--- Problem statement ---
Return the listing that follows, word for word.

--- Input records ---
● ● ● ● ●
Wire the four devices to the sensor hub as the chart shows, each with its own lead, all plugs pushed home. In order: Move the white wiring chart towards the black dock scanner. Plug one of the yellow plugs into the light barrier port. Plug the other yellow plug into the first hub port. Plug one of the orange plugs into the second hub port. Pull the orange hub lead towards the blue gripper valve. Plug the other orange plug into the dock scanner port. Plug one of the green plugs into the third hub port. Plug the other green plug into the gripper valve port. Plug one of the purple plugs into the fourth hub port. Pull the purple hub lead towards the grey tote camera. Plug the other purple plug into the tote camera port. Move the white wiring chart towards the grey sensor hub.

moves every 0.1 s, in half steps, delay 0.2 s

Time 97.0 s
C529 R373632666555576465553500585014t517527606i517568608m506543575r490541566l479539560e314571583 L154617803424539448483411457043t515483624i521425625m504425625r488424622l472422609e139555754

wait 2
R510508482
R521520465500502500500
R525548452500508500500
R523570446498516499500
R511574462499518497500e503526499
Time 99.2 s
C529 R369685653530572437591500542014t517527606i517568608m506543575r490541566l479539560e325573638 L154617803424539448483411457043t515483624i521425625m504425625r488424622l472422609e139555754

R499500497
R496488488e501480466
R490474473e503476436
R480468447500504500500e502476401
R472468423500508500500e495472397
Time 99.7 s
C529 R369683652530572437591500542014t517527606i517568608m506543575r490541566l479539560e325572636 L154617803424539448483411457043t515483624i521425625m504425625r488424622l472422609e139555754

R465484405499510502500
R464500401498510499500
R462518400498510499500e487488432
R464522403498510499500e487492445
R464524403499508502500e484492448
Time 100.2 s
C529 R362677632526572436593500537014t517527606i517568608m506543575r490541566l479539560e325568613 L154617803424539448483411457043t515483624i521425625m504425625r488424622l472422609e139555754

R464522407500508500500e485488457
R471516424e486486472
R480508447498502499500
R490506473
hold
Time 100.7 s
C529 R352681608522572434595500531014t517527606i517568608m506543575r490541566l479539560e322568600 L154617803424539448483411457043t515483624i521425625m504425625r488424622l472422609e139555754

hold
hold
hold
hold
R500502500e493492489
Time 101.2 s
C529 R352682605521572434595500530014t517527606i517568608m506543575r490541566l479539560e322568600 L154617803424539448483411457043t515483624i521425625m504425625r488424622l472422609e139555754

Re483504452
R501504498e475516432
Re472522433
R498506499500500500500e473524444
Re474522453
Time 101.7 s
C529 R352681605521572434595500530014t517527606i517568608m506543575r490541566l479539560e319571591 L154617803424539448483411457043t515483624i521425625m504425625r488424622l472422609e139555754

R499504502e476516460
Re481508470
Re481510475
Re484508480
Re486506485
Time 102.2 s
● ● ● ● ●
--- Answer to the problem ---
Wire the four devices to the sensor hub as the chart shows, each with its own lead, all plugs pushed home. In order: Move the white wiring chart towards the black dock scanner. Plug one of the yellow plugs into the light barrier port. Plug the other yellow plug into the first hub port. Plug one of the orange plugs into the second hub port. Pull the orange hub lead towards the blue gripper valve. Plug the other orange plug into the dock scanner port. Plug one of the green plugs into the third hub port. Plug the other green plug into the gripper valve port. Plug one of the purple plugs into the fourth hub port. Pull the purple hub lead towards the grey tote camera. Plug the other purple plug into the tote camera port. Move the white wiring chart towards the grey sensor hub.

moves every 0.1 s, in half steps, delay 0.2 s

Time 97.0 s
C529 R373632666555576465553500585014t517527606i517568608m506543575r490541566l479539560e314571583 L154617803424539448483411457043t515483624i521425625m504425625r488424622l472422609e139555754

wait 2
R510508482
R521520465500502500500
R525548452500508500500
R523570446498516499500
R511574462499518497500e503526499
Time 99.2 s
C529 R369685653530572437591500542014t517527606i517568608m506543575r490541566l479539560e325573638 L154617803424539448483411457043t515483624i521425625m504425625r488424622l472422609e139555754

R499500497
R496488488e501480466
R490474473e503476436
R480468447500504500500e502476401
R472468423500508500500e495472397
Time 99.7 s
C529 R369683652530572437591500542014t517527606i517568608m506543575r490541566l479539560e325572636 L154617803424539448483411457043t515483624i521425625m504425625r488424622l472422609e139555754

R465484405499510502500
R464500401498510499500
R462518400498510499500e487488432
R464522403498510499500e487492445
R464524403499508502500e484492448
Time 100.2 s
C529 R362677632526572436593500537014t517527606i517568608m506543575r490541566l479539560e325568613 L154617803424539448483411457043t515483624i521425625m504425625r488424622l472422609e139555754

R464522407500508500500e485488457
R471516424e486486472
R480508447498502499500
R490506473
hold
Time 100.7 s
C529 R352681608522572434595500531014t517527606i517568608m506543575r490541566l479539560e322568600 L154617803424539448483411457043t515483624i521425625m504425625r488424622l472422609e139555754

hold
hold
hold
hold
R500502500e493492489
Time 101.2 s
C529 R352682605521572434595500530014t517527606i517568608m506543575r490541566l479539560e322568600 L154617803424539448483411457043t515483624i521425625m504425625r488424622l472422609e139555754

Re483504452
R501504498e475516432
Re472522433
R498506499500500500500e473524444
Re474522453
Time 101.7 s
C529 R352681605521572434595500530014t517527606i517568608m506543575r490541566l479539560e319571591 L154617803424539448483411457043t515483624i521425625m504425625r488424622l472422609e139555754

R499504502e476516460
Re481508470
Re481510475
Re484508480
Re486506485
Time 102.2 s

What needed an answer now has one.